CAN NIGERIAN INTEREST RATE BE LOWERED?

When next the monetary policy committee of the Central Bank of Nigeria meets, the issue of double digit benchmark interest rate may still dominate discussions.

This is because, according to Q2 figures released recently by the National Bureau of Statistics, capital importation into is still dominated by high interest rate ability to attract money market funds from outside Nigeria.

Yet, says the NBS, decline in the Q2 money market funds inflow dragged total capital inflow down during the period.

First, the total capital imported into the country was $5513.55m during Q2 this year, down 12.53% on the figure for Q1 ($6303.63m)

On their own, the main source of this inflow remained money market instruments which in Q1 and Q2 accounted for 56% and 48.4% respectively.

Now, after hitting quarterly high since 2016 in Q1 (3527.60m) inflow for money market dropped to $2670.93m in Q2 to June this year.

And it was a continuous drop from $1233.3m for April, to $864.94m in May and $572.66m in June.

This may mean that short term investors were already under pressure to run with their money perhaps because of issues with their local cost of funds or new opportunities. So this might be the right time to reduce the CBN reference rate from 14% it has been since 2016.

But then, where is the guarantee that another inflow source will step in to handle the stampede out of Nigerian money market this might cause?

Equity investment grew well in the quarter from $701.61m Q1 to Q2's 1048.39m but it is doubtful if growth rate here can be trusted to provide the cushion needed.

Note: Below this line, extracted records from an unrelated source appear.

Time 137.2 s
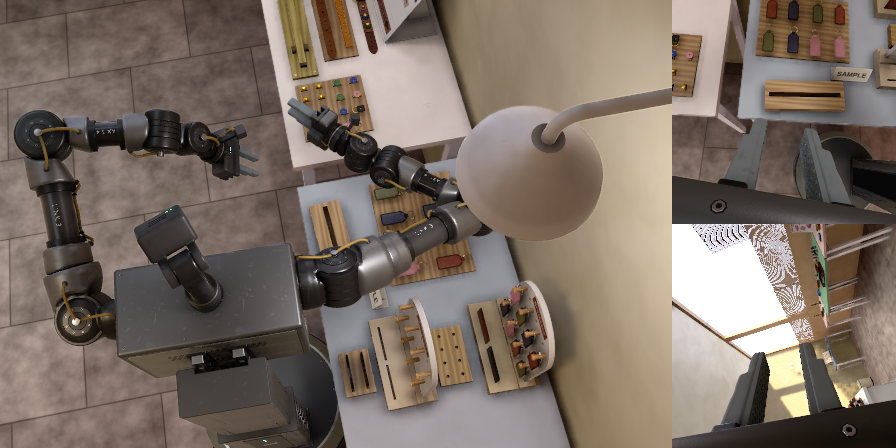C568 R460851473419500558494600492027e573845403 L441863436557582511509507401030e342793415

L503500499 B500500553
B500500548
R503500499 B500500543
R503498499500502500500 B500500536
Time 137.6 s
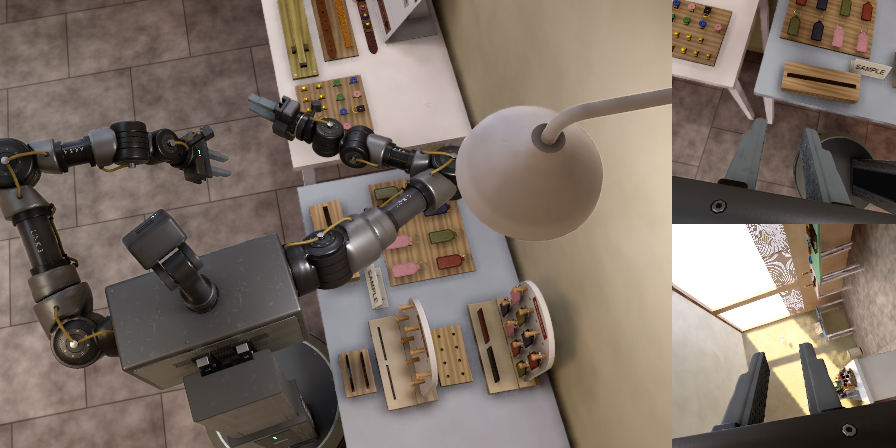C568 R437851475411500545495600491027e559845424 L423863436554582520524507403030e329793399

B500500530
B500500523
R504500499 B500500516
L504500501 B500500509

What about foreign loans? Well Nigerian governments have headed this way in recent years but at a speed that has many now wonder if in future these loans can be repaid.

Yet, local businesses are hurting badly from the high benchmark interest rate. What to do? Take the plunge and reduce interest rates and the CBN will soon be flooded with request for hard currencies to import raw materials and finished goods given Nigerian apettite for and dependence on these things.

So what to do? It looks like only crude oil revenue increase or even flow continues to have the answer. Very sad almost four years into a change regime that had raised great hopes amidst highest level of goodwill for any government in all the years of civilian rule.